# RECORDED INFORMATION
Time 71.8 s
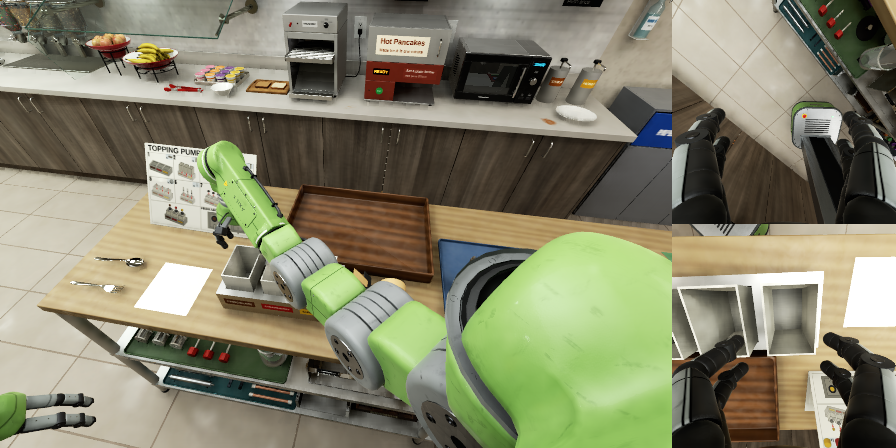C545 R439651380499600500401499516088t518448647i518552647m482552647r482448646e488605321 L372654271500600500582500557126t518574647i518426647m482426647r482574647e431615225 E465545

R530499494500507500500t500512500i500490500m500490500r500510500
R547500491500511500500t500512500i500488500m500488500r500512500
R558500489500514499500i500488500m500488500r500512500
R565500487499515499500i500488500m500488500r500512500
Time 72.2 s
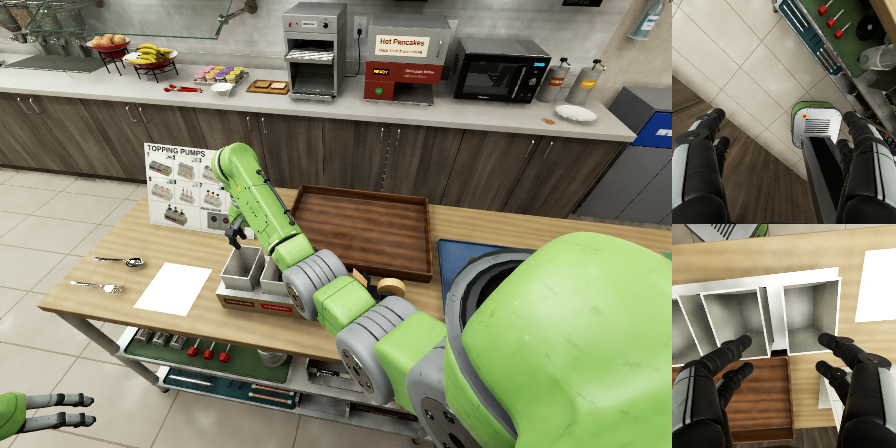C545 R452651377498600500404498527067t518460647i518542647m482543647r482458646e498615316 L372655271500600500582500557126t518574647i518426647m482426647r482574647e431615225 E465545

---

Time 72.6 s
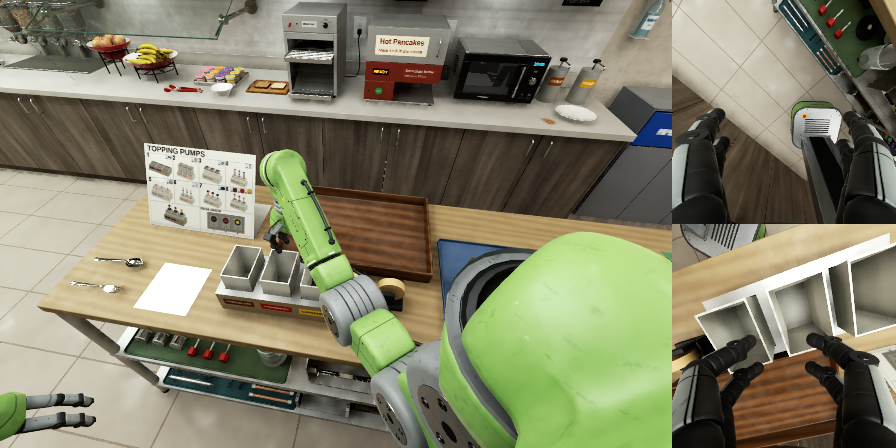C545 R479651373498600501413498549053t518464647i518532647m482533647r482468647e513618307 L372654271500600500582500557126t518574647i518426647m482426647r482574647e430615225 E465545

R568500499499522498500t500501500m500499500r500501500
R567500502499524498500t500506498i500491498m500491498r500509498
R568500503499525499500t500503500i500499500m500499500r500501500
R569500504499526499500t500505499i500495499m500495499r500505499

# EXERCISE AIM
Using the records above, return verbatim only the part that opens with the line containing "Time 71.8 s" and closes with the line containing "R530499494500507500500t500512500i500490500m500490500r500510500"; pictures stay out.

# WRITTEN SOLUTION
Time 71.8 s
C545 R439651380499600500401499516088t518448647i518552647m482552647r482448646e488605321 L372654271500600500582500557126t518574647i518426647m482426647r482574647e431615225 E465545

R530499494500507500500t500512500i500490500m500490500r500510500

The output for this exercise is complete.